Когда замолк граммофон, Дурандин подхватил арфистку на руки и понес в туалетную комнатку.
— Переодевайся, любезная, и поедем ко мне.
— В тот же дом, как прошлый год?
— В тот же. Там гульнем на славу.
— С тобой хоть на край света, котик…
Экипаж Дурандина двинулся к дому Амоса Фомичева.
Глава 9
ПЯТУНЯ
Вечером Амос вышел на крыльцо и окликнул дворового; тот вышел из сторожки, что была выстроена подле ворот.
— Ты вот что, Пятуня, гляди, не засни. Слышь, какая во всех домах гульба? А по улицам всякий пьяный сброд шастает. Бди, почаще из сторожки выглядывай.
— Тулуп бы мне, ваша милость. Армячишко у меня плевый, околеть можно. Вон как мороз-то завернул.
— Без тулупа обойдешься, иначе храпака дашь. Бди.
Амос ушел в дом, из которого доносился хохот Дурандина и визг Лукреции, а Пятуня горестно вздохнул: без тулупа и впрямь замерзнуть можно, а ведь он висит недалече, в сенях избы. Зимняя ночь долгая. Сходить потихоньку?
Пятуня покряхтел, покряхтел, глянул на небо, усыпанное крупными дрожащими звездами, кои указывали, что к утру мороз будет еще крепче, и решился. Вскоре он вошел в сени и направился вдоль бревенчатой стены к колку, на коем близ дверей висел тулуп, и вдруг замер: дверь была почему-то открыта, пропуская через себя на стену сумрачный свет от керосиновой лампы. (Не знал дворовый, что Дурандину стало жарко в чересчур натопленной избе Фомичева: хозяин переусердствовал).

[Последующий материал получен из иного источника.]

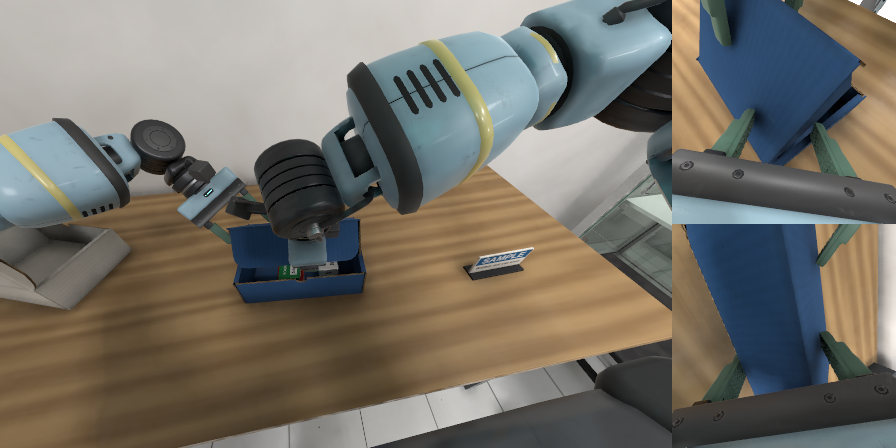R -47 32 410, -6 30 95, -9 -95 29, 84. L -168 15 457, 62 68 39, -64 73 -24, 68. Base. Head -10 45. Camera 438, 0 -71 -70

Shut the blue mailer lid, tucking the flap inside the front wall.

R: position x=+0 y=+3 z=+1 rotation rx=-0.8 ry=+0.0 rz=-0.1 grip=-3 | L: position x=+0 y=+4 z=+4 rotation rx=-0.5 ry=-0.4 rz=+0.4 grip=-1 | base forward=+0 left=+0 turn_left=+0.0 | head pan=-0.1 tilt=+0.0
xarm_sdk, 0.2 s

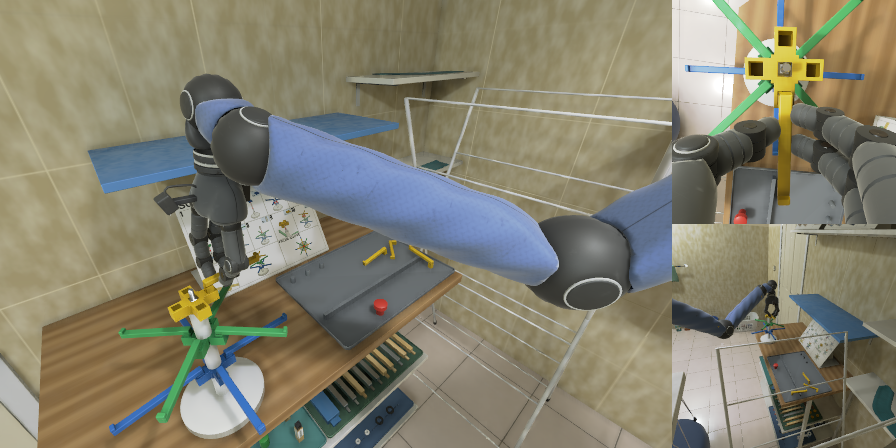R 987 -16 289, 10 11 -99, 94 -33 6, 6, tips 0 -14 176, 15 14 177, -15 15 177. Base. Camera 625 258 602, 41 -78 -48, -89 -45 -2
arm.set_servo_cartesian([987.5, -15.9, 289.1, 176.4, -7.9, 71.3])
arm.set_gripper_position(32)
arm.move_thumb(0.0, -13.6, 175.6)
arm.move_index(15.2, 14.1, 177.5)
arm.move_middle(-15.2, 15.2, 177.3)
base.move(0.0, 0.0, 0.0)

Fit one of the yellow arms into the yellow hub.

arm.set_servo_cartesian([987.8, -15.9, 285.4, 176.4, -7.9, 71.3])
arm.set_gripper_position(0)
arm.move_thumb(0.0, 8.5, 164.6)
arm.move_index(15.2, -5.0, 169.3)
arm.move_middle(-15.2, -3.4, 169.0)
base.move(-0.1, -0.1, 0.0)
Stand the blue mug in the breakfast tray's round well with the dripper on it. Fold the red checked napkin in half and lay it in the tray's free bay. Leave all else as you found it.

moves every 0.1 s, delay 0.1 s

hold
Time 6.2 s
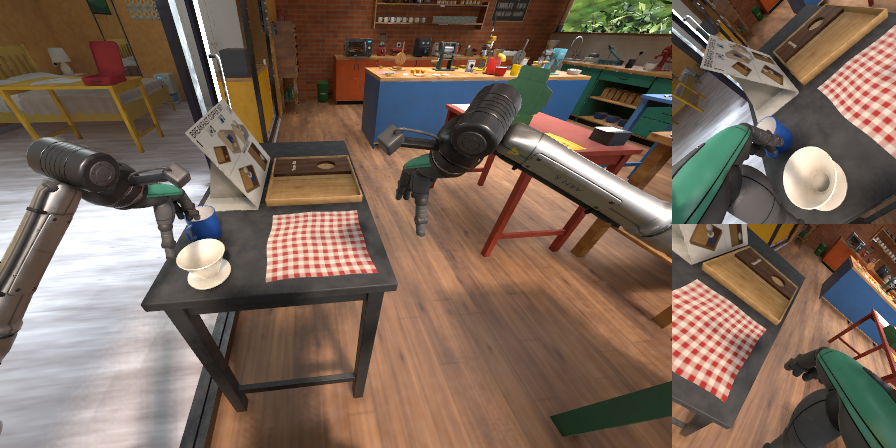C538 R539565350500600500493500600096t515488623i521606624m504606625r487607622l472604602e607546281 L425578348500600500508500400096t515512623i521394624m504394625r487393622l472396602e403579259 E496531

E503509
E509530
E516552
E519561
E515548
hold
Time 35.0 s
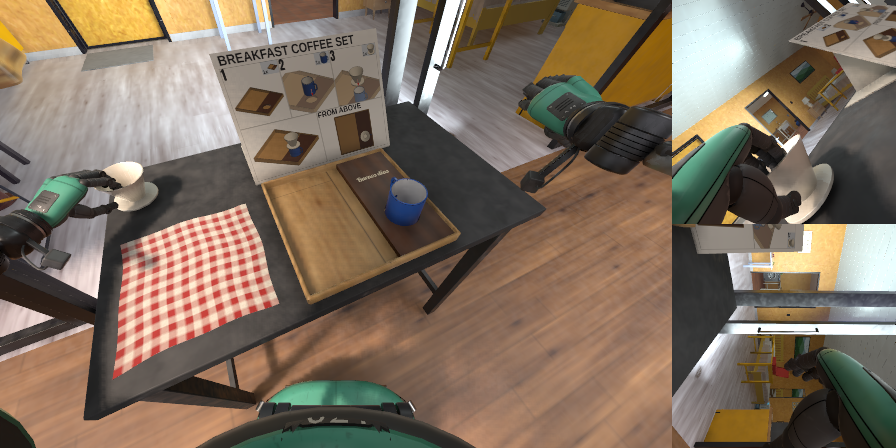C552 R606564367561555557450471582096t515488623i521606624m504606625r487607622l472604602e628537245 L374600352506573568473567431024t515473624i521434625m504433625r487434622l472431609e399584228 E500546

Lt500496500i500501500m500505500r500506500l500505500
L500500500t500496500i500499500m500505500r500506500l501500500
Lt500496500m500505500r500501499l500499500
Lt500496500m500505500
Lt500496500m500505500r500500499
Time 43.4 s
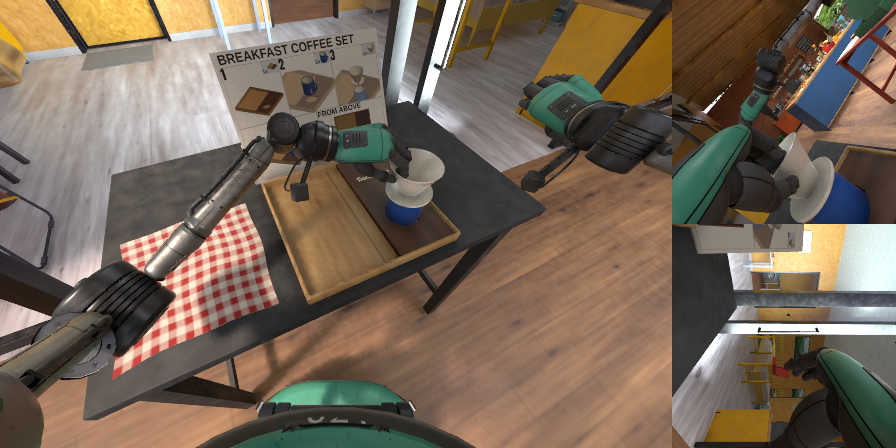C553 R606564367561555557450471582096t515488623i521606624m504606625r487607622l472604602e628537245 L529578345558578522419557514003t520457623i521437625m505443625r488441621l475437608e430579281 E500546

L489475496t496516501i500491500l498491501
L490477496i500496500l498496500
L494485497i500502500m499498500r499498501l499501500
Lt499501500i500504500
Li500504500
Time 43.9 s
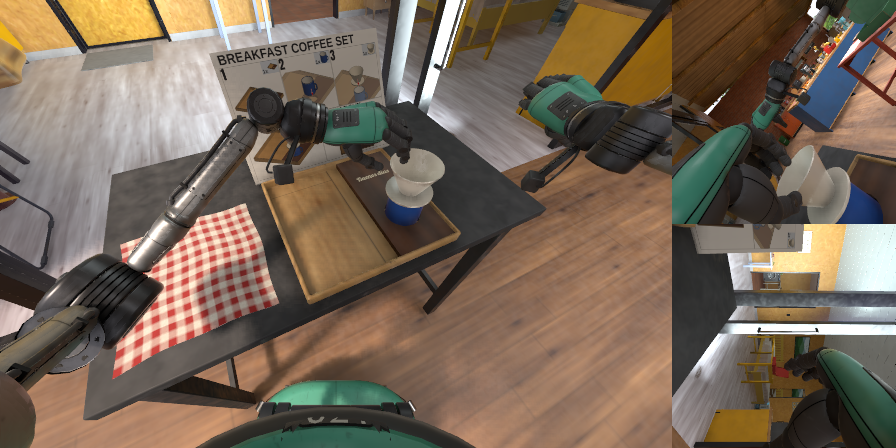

Из дальней комнаты доносились веселые голоса заводчика и его барышни, но они не заглушали разговора приказчика Чекмеза и Фомичева, которые сидели на лавке, стоявшей почти рядом с дверью вдоль простенка.
… - А цыганка не подведет?
— Это за сотенную-то? Целую кружку зелья выпил. На моих глазах, почитай, захрапел.
— Значит, на дворе? И ворота для морозца приоткрыли? А Сундуков?
— Иннокентию своих дел по горло. Ему не до какого-то Стеньки Грача. Утром скажут: замерз человек с перепою. Не удивятся. Каждую ярмарку десяток человек от мороза гибнут. Нажрутся — и море им по колено. Так и со Стенькой. Целую кружку можжевеловой водки вылакал, вот его и сморило. На таком-то морозе любой сдохнет.
— Туда ему и дорога…
Пятуня тихонько снял с колка тулуп и на цыпочках пошел к выходу. Придя в сторожку, крутанул головой. Вот те и Амос Никитич! Решил-таки доконать Стеньку. Ишь, как ловко придумал. Каким-то зельем отравил — и на мороз. Погибнет Стенька. И за какие такие грехи? Эко дело — с хозяином поругался. Разве можно за такой пустяк человека губить? Зол же Амос. Вот и его, Пятуню, намедни крепко зашиб. С такой силой пнул в живот сапогом, что едва отдышался. Зол!..
А Стеньку жаль. Молодой, пышущий здоровьем парень. Он хоть и кинул его в сугроб, но сердца на него Пятуня не держит… Замерзнет Стенька. Чу, во дворе Иннокентия Сундукова пьяного кинули. Чудно как-то. Стенька, кажись, на водку не охоч, а тут целую кружку можжевеловой опрокинул, да еще сдобренной зельем. Ну и Амос. Худой человек. Такого пригожего парня загубил… А может, еще жив Стенька? До утра еще далеко.
И сам не ведая, что он может решиться на смелый шаг, Пятуня вдруг вышел из ворот и кинулся к Покровской улице.
Ростов не спал: напротив, из каждого дома доносились веселые песни и пьяные выкрики. Обычай! Каждая покупка или выгодная сделка обмывалась зеленым змием, и обмывалась так обильно, особенно в ярмарочные дни, что порой упивались до чертиков.
Все балаганы и лавки были закрыты; на площадях и улицах (от скопившихся возов и купеческих фур), казалось, не найдешь свободного местечка, однако середины улиц оставались незанятыми для экипажей и снующих во все стороны города извозчиков. Пятуня встал перед одним и замахал руками.
— Погодь, милок! Ты, кажись, порожняком? Довези до Юрьевской слободы.
— Уж не к Сундукову ли? К нему ныне многие наезжают.
— К нему, к нему, милок.
— Залезай!
Деньгу извозчик не спросил: коль едет к Сундукову, то сей человек с мошной, с такого тройную цену отхватишь.
Через две версты подкатили к самым воротам Иннокентия, где уже стояло с десяток экипажей. Пятуня сошел на укатанную полозьями дорогу и тяжко вздохнул.